Las marcas de origen chino alcanzaron una participación de 17 por ciento durante el primer semestre de 2026, pese al aumento de aranceles aplicado por el Gobierno mexicano.
Los automóviles chinos continúan ganando terreno en México. Durante los primeros seis meses de 2026, aproximadamente uno de cada seis vehículos nuevos vendidos en el país correspondió a una marca de origen chino.
De enero a junio se comercializaron 137 mil 525 unidades de estas compañías, casi 30 por ciento más que las 107 mil 712 registradas durante el mismo periodo de 2025, de acuerdo con un reporte de la Asociación Mexicana de Distribuidores de Automotores (AMDA).
Con estos resultados, las marcas chinas concentraron 17 por ciento del mercado nacional de vehículos nuevos, frente al 14 por ciento alcanzado un año antes. Su crecimiento ha sido acelerado: en 2020 representaban menos del uno por ciento de las ventas y para 2022 ya habían llegado al siete por ciento.
BYD se mantiene como la compañía china con mayor presencia en el mercado mexicano.
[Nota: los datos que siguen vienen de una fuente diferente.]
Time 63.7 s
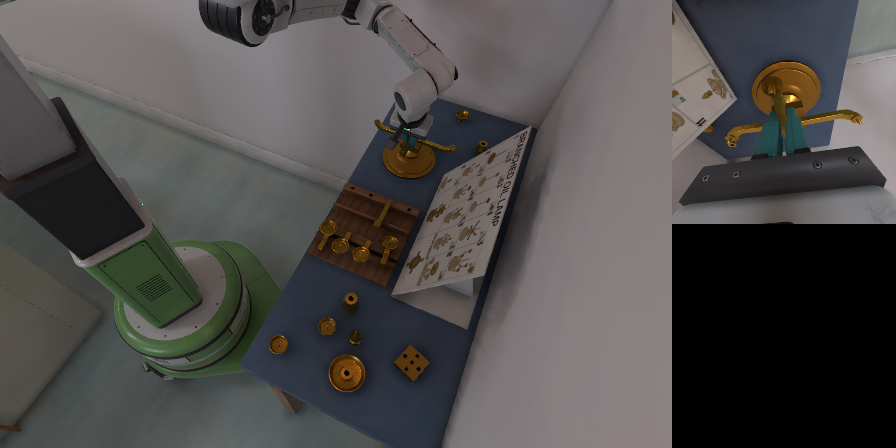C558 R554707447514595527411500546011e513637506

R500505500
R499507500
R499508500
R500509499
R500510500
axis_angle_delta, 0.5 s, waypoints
Durante el primer semestre vendió 33 mil 969 vehículos, una cifra ligeramente menor a las 34 mil 606 unidades colocadas en el mismo periodo del año anterior.
Geely fue la empresa que registró el mayor crecimiento, seguida por MG Motor, Changan y Chirey, marcas que han ampliado rápidamente sus catálogos, redes de distribuidores y opciones de vehículos eléctricos, híbridos y de combustión.
El avance de estas empresas se relaciona con una estrategia basada en precios competitivos, equipamiento tecnológico y una oferta cada vez más amplia. La presión generada por esta competencia también ha obligado a las armadoras tradicionales a contener aumentos y ofrecer mejores condiciones a los consumidores.
El crecimiento ocurrió pese a que México elevó a 50 por ciento el arancel para los automóviles importados desde China y otros países asiáticos con los que no mantiene tratados de libre comercio. La medida entró en vigor el 1 de enero de 2026 con el objetivo de proteger la industria y el empleo nacionales.
Sin embargo, las autoridades federales consideran que las cifras de ventas no muestran todavía el efecto completo de la nueva tarifa, debido a que varias compañías acumularon inventarios antes de su entrada en vigor.
De acuerdo con la Secretaría de Economía, las importaciones de vehículos de marcas chinas disminuyeron 43 por ciento durante los primeros cinco meses del año, aunque muchas de las unidades que ya se encontraban almacenadas en México continuaron comercializándose.
La AMDA prevé que las firmas chinas seguirán aumentando su participación, aunque a un ritmo más moderado. Una de las claves será determinar si las compañías absorben el costo de los nuevos aranceles, reducen sus márgenes de ganancia o trasladan una parte del incremento al precio final de los vehículos.